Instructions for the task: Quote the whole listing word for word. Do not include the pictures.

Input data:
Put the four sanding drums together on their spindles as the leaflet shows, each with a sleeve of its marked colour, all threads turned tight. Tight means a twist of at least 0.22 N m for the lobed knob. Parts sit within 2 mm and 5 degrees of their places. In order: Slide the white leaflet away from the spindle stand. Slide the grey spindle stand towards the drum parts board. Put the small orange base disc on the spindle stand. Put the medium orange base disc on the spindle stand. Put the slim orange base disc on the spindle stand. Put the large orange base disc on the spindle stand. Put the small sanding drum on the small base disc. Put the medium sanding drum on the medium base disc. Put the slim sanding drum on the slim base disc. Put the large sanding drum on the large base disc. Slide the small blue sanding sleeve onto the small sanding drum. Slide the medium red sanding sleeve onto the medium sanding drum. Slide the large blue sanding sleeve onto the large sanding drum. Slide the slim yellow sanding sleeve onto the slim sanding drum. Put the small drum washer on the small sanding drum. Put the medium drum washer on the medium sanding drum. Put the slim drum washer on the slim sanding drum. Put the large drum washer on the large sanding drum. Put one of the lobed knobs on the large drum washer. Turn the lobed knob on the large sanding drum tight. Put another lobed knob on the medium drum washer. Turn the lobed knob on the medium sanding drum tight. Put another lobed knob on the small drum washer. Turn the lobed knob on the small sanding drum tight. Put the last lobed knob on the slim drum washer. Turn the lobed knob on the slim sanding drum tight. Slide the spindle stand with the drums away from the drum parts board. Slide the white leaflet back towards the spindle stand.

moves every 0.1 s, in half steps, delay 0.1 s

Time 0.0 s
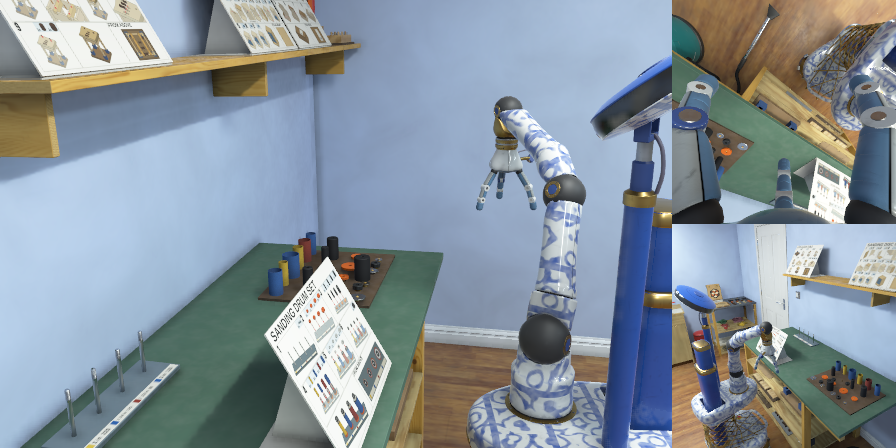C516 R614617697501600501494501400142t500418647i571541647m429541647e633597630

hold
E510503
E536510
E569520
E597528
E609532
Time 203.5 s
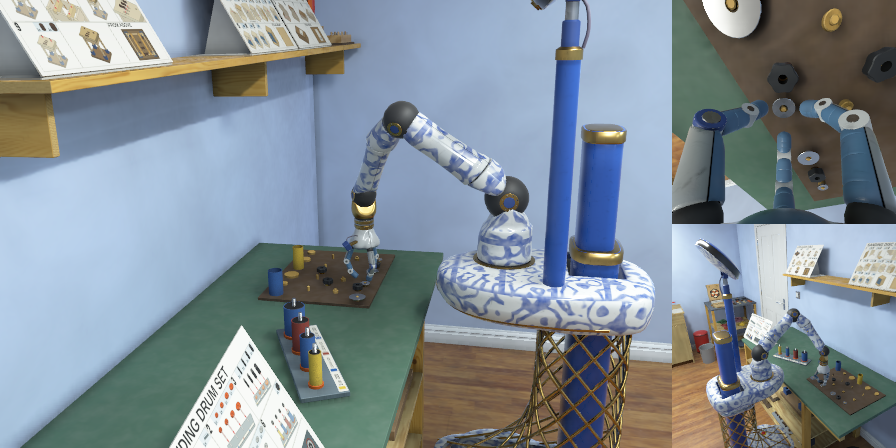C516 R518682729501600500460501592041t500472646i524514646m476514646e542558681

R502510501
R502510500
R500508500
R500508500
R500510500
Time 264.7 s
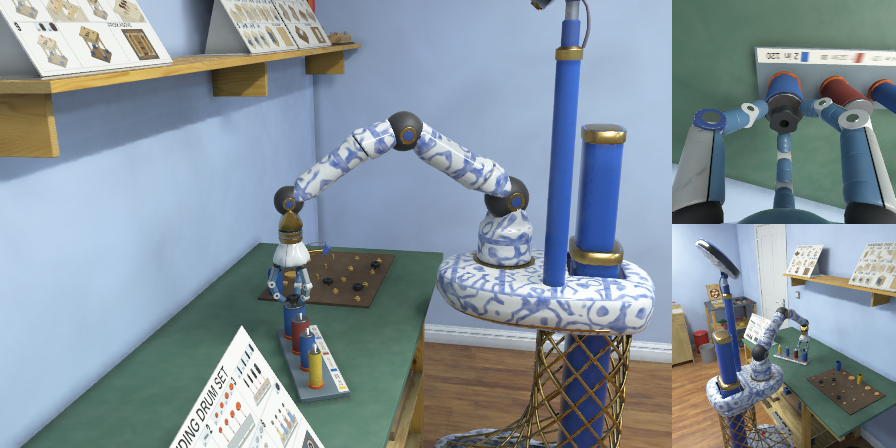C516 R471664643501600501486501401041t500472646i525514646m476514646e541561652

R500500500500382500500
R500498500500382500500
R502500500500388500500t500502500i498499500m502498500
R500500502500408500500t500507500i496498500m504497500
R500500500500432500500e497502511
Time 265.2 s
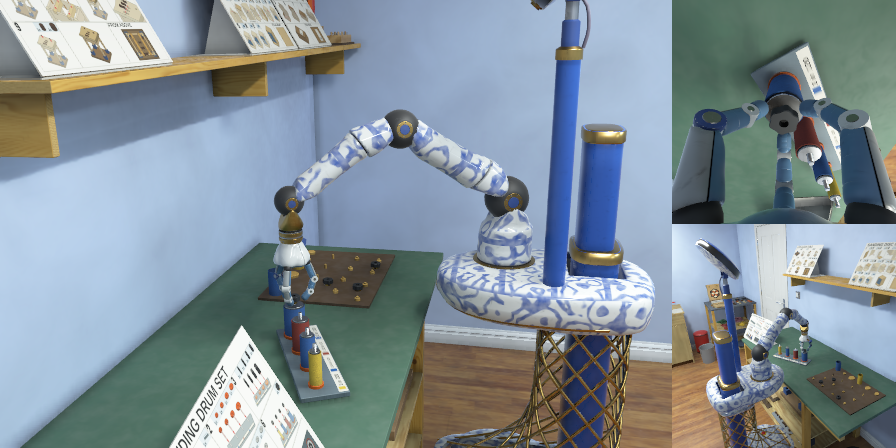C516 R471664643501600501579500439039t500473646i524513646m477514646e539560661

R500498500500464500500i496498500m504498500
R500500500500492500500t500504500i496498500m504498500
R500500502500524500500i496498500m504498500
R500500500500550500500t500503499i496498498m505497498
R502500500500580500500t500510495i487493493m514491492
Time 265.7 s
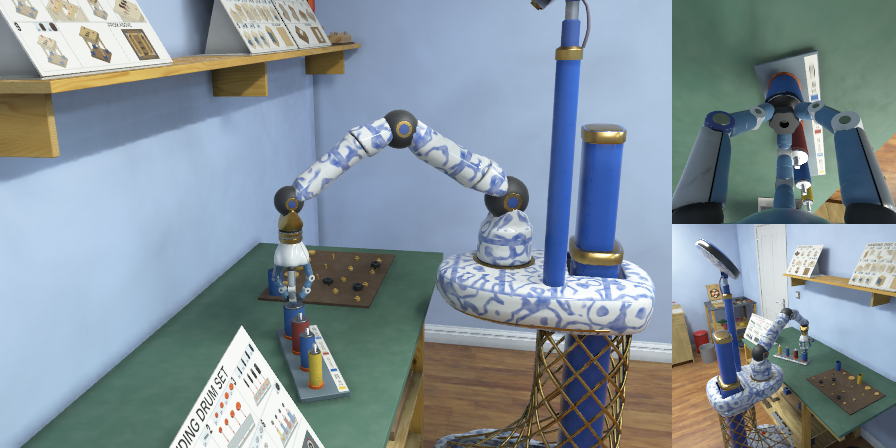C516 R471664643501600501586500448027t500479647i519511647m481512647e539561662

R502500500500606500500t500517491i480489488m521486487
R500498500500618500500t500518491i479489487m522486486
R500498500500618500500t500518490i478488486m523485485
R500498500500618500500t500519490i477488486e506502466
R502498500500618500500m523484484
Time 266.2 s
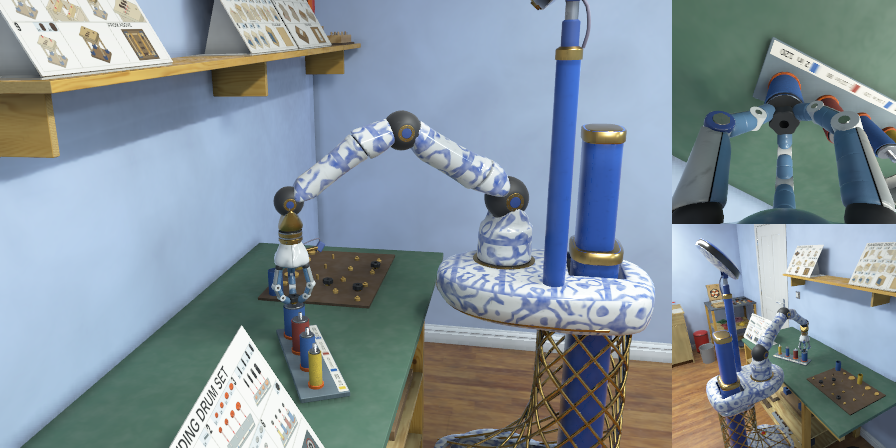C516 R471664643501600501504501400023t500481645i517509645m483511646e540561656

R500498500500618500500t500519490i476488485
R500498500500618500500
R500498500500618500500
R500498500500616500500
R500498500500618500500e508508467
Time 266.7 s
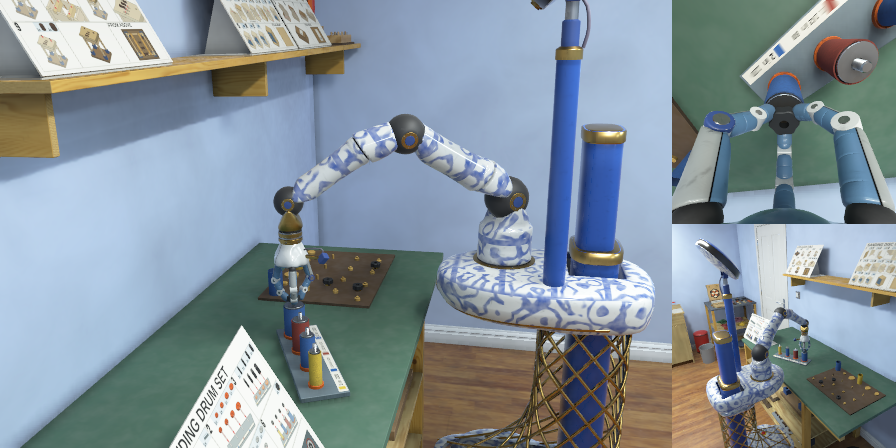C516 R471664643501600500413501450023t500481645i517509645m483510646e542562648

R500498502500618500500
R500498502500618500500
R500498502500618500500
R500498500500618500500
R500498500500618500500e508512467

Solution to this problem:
Put the four sanding drums together on their spindles as the leaflet shows, each with a sleeve of its marked colour, all threads turned tight. Tight means a twist of at least 0.22 N m for the lobed knob. Parts sit within 2 mm and 5 degrees of their places. In order: Slide the white leaflet away from the spindle stand. Slide the grey spindle stand towards the drum parts board. Put the small orange base disc on the spindle stand. Put the medium orange base disc on the spindle stand. Put the slim orange base disc on the spindle stand. Put the large orange base disc on the spindle stand. Put the small sanding drum on the small base disc. Put the medium sanding drum on the medium base disc. Put the slim sanding drum on the slim base disc. Put the large sanding drum on the large base disc. Slide the small blue sanding sleeve onto the small sanding drum. Slide the medium red sanding sleeve onto the medium sanding drum. Slide the large blue sanding sleeve onto the large sanding drum. Slide the slim yellow sanding sleeve onto the slim sanding drum. Put the small drum washer on the small sanding drum. Put the medium drum washer on the medium sanding drum. Put the slim drum washer on the slim sanding drum. Put the large drum washer on the large sanding drum. Put one of the lobed knobs on the large drum washer. Turn the lobed knob on the large sanding drum tight. Put another lobed knob on the medium drum washer. Turn the lobed knob on the medium sanding drum tight. Put another lobed knob on the small drum washer. Turn the lobed knob on the small sanding drum tight. Put the last lobed knob on the slim drum washer. Turn the lobed knob on the slim sanding drum tight. Slide the spindle stand with the drums away from the drum parts board. Slide the white leaflet back towards the spindle stand.

moves every 0.1 s, in half steps, delay 0.1 s

Time 0.0 s
C516 R614617697501600501494501400142t500418647i571541647m429541647e633597630

hold
E510503
E536510
E569520
E597528
E609532
Time 203.5 s
C516 R518682729501600500460501592041t500472646i524514646m476514646e542558681

R502510501
R502510500
R500508500
R500508500
R500510500
Time 264.7 s
C516 R471664643501600501486501401041t500472646i525514646m476514646e541561652

R500500500500382500500
R500498500500382500500
R502500500500388500500t500502500i498499500m502498500
R500500502500408500500t500507500i496498500m504497500
R500500500500432500500e497502511
Time 265.2 s
C516 R471664643501600501579500439039t500473646i524513646m477514646e539560661

R500498500500464500500i496498500m504498500
R500500500500492500500t500504500i496498500m504498500
R500500502500524500500i496498500m504498500
R500500500500550500500t500503499i496498498m505497498
R502500500500580500500t500510495i487493493m514491492
Time 265.7 s
C516 R471664643501600501586500448027t500479647i519511647m481512647e539561662

R502500500500606500500t500517491i480489488m521486487
R500498500500618500500t500518491i479489487m522486486
R500498500500618500500t500518490i478488486m523485485
R500498500500618500500t500519490i477488486e506502466
R502498500500618500500m523484484
Time 266.2 s
C516 R471664643501600501504501400023t500481645i517509645m483511646e540561656

R500498500500618500500t500519490i476488485
R500498500500618500500
R500498500500618500500
R500498500500616500500
R500498500500618500500e508508467
Time 266.7 s
C516 R471664643501600500413501450023t500481645i517509645m483510646e542562648

R500498502500618500500
R500498502500618500500
R500498502500618500500
R500498500500618500500
R500498500500618500500e508512467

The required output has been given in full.